どれぐらいの頻度で回ってくるか分からないが勤務中隊になると、その中隊が営門の警備についたり食堂の雑用など連隊内の雑用を行う。衛兵勤務は営門の警備だが、その他に緊急の初動班がありそれは戦闘服で装具をつけFA-MAS携行のであった。待機室は入り口がコードを押さないと入る事が出来ず、無線機や実弾も準備していた。連隊が誰かの攻撃を受けたりした時のための準備だった。その為に実弾を渡された時の訓練も始まった。いつ時実弾を装填するのか?撃つ前の誰何の仕方、警告の出し方などのためだ。
という事はそろそろ僕らもそういう勤務につくのだなと言う事が分かって来た。実務も大変だったが準備も大変であった。まず制服に綺麗にアイロンをかけなければならない。アイロン台などと言う便利な物は無い。テーブルに毛布を敷きその上にシーツを敷く。それがアイロン台であった。また、袖などのシワを取る為にはシーツを綺麗に丸めて袖の中へ入れてアイロンをかけると言う事を覚えた。この時は冬服だったのでズボンに綺麗にアイロンがかかっていれば大体オーケーであった。上着の方はほとんどシワがなかったので楽であった。中に着るシャツにもアイロンをかける。アイロンは外人部隊兵に無くてはならない物だった。僕も一等兵になった時に自分個人のアイロンを買った程である。

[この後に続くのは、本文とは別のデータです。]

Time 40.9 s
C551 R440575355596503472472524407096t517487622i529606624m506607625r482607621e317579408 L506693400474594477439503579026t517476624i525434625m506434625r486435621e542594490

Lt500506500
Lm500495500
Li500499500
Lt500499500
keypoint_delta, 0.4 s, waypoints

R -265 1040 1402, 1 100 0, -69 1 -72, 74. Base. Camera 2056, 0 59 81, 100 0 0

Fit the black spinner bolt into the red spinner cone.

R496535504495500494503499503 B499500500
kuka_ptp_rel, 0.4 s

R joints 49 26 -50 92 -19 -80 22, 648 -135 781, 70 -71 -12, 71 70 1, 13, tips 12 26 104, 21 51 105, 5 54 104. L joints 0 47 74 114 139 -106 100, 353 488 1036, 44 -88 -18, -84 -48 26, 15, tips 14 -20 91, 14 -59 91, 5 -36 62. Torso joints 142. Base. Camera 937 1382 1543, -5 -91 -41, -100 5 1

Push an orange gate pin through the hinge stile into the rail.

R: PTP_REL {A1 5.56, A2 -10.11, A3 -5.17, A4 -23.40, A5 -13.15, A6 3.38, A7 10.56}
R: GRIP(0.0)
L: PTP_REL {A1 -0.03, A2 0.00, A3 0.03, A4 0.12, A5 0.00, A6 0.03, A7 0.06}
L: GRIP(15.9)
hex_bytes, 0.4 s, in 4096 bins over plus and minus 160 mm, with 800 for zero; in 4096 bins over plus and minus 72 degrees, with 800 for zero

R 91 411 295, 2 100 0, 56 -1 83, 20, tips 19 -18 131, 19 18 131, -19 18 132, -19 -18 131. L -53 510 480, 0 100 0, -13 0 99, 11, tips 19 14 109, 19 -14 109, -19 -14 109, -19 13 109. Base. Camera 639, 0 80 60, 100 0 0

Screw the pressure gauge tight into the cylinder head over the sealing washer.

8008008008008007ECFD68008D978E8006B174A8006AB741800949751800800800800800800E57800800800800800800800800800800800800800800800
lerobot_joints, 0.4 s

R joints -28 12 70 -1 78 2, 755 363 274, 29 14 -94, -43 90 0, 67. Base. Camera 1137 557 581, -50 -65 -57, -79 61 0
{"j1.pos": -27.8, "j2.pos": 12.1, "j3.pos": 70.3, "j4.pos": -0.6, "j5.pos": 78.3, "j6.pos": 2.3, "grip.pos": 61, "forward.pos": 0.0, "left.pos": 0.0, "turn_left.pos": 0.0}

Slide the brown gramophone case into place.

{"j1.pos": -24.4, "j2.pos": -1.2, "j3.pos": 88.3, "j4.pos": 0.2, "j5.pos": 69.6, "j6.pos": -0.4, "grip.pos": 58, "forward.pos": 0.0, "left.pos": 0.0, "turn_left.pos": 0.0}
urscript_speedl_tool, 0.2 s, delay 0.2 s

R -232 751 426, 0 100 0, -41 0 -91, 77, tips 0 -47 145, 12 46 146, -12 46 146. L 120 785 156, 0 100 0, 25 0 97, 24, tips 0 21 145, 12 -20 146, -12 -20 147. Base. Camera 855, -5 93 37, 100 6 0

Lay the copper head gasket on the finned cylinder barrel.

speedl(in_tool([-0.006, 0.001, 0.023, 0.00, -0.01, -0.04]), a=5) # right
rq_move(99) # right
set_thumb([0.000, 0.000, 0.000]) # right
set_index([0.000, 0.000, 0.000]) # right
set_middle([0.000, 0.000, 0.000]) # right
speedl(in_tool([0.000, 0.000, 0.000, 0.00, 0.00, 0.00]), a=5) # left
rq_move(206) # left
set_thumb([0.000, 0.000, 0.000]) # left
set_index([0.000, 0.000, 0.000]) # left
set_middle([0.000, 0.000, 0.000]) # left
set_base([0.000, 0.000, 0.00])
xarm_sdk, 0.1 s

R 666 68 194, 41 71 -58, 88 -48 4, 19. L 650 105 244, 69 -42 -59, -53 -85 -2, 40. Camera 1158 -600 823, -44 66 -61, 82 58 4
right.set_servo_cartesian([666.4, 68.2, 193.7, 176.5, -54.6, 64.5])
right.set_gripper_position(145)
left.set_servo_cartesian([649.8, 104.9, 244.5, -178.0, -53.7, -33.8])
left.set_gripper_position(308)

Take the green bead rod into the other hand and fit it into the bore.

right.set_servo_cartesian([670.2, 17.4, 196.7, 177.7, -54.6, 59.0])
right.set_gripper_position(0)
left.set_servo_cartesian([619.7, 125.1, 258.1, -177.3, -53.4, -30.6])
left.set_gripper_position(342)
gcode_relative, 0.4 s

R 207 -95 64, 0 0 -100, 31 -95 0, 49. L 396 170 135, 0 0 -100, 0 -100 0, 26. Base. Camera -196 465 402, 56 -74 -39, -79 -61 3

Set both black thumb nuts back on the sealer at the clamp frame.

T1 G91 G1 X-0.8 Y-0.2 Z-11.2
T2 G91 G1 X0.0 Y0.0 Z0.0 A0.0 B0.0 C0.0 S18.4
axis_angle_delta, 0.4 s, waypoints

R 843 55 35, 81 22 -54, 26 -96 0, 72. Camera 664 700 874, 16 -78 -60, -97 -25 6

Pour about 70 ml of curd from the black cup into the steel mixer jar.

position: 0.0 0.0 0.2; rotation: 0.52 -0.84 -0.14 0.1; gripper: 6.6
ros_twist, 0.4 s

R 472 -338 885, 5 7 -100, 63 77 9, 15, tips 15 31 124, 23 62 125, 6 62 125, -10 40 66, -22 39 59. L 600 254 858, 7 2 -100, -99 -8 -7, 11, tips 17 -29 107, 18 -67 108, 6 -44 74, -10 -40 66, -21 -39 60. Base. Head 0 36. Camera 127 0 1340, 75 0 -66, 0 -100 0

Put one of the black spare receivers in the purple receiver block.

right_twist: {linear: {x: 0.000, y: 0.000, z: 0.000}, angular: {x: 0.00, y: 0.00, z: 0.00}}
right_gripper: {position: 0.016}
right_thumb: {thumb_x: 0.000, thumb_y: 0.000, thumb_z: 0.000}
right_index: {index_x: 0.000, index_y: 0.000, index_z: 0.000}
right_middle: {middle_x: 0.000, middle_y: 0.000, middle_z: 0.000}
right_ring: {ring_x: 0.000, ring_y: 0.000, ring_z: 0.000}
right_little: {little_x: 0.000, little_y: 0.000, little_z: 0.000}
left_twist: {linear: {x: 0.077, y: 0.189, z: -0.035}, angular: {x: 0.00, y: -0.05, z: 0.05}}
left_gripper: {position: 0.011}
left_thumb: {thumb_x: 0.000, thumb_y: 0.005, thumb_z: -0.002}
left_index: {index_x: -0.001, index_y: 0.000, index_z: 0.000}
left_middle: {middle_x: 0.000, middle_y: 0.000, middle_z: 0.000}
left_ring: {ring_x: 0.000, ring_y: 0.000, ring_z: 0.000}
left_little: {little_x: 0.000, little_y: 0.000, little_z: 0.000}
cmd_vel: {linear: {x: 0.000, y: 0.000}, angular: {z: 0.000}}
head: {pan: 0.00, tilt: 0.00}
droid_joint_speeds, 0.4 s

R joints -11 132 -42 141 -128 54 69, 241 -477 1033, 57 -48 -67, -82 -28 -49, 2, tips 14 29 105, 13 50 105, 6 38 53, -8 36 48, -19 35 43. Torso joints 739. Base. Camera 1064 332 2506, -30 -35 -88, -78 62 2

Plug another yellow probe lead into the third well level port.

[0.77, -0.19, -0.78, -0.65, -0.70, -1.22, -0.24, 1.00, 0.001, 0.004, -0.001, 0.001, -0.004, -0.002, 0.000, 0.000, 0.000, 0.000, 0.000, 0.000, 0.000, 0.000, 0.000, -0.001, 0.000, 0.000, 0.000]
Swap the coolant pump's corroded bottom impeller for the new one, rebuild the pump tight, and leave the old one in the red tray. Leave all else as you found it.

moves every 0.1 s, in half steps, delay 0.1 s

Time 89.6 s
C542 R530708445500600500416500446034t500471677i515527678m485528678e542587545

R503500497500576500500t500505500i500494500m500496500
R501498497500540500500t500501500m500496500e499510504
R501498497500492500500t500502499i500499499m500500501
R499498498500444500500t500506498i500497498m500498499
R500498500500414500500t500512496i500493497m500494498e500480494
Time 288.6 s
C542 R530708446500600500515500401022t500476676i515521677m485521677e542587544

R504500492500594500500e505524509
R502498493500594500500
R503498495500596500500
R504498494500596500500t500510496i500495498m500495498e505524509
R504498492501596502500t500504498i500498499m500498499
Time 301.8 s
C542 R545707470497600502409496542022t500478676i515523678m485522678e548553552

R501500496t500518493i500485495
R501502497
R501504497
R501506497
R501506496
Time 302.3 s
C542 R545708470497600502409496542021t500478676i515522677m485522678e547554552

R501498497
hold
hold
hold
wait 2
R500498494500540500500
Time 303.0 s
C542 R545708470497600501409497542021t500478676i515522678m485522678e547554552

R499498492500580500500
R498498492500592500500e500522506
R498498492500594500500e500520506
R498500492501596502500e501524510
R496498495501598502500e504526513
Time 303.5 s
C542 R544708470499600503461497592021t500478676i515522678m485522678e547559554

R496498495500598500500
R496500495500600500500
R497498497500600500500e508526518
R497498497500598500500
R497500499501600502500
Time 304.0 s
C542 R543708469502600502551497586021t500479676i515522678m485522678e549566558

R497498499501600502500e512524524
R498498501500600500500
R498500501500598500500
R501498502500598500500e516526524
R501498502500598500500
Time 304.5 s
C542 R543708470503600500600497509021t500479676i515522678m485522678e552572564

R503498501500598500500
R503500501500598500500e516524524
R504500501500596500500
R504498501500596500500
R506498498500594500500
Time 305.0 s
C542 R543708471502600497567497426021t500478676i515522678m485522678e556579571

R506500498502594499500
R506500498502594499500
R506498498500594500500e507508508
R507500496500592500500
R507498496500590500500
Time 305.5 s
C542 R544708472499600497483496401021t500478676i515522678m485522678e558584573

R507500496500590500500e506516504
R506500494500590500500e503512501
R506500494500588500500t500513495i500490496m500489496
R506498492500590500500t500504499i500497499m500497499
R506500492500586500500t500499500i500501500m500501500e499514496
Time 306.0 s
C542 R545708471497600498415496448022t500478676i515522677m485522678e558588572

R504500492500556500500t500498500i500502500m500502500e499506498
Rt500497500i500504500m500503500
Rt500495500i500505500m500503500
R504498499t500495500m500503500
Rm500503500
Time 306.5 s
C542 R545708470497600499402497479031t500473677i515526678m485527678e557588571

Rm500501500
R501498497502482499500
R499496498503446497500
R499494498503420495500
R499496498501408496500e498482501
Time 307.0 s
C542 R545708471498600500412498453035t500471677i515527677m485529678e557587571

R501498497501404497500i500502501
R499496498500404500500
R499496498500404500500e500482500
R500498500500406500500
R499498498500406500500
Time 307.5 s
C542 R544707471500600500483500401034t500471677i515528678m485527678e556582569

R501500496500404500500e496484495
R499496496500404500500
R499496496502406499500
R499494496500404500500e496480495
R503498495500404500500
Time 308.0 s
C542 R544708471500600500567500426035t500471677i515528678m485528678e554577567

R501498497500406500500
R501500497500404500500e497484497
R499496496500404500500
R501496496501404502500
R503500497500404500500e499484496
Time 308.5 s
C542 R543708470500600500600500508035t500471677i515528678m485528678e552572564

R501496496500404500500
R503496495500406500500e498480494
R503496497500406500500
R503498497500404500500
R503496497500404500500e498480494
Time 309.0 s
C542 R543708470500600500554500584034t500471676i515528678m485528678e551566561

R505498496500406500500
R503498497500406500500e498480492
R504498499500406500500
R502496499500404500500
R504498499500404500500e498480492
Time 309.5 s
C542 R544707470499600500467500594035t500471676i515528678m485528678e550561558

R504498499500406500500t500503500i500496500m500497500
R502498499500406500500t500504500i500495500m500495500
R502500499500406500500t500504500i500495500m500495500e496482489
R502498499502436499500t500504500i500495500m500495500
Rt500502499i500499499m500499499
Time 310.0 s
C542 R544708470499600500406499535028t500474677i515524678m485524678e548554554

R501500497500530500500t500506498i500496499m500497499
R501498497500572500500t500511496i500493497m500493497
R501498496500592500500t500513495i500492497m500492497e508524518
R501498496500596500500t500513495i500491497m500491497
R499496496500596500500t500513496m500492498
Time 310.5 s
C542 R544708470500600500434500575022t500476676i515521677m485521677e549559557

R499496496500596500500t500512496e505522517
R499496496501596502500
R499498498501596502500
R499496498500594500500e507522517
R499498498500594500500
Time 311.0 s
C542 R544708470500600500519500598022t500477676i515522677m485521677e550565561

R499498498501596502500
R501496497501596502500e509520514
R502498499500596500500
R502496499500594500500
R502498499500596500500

アイロンが終わると2足支給されている半長靴のうちパレード用にとっている履いてない方の半長靴を磨く。支給されている靴磨き用のブラシは片方が短くて固く、片方は長くて柔らかいと言う風に両側2種類のブラシが付いていた。柄の部分の先端は楔形になっていて泥などを落とすのに便利だった。僕が教わったのは硬いブラシの方で靴墨を塗りそのあと柔らかい方で磨くという事だった。縫い目の部分にちゃんと靴墨を塗らないと皮の色が出てやり直しを喰らう。靴紐は丸紐でなく平らなやつであったので、表に見える部分はよじれる事なく平らに見えるようにしなくてはならなかった。外人部隊のシンボルはもちろん白いケピなのだが、それと同じぐらい有名なのが赤のふさの付いた肩章と青のカマーバンドであった。それに緑色のネクタイ。カマーバンドの巻き方にも決まりがありそれも教わった。意外とネクタイの結び方を知らない連中が多く、僕はそいつらのネクタイを何本も結んでやった。
中隊の裏で衛兵全体の交代の仕方や、営門にいる衛兵の交代などの練習も始まった。ただ単に近ずいて行って肩を叩き「おい、交代だぜ?」そんな交代はしない。上番は伍長のかける歩調に合わせ下番の真正面に位置して止まる。伍長の号令でお互い「捧げ銃」の敬礼をして「直れ」「抱え銃」の号令の後2名共右に一歩ずれる。上番、下番とも5歩前へ進み回れ右をする。再び2名共右へ一歩、そうすると見事に上番と下番が入れ替わる。再び「捧げ銃」をして、下番の衛兵は伍長の号令で「抱え銃」をし衛兵詰所へ向かい衛兵の交代が完了する。 頭の中で全体像を想像すれば何も難しい事では無かった。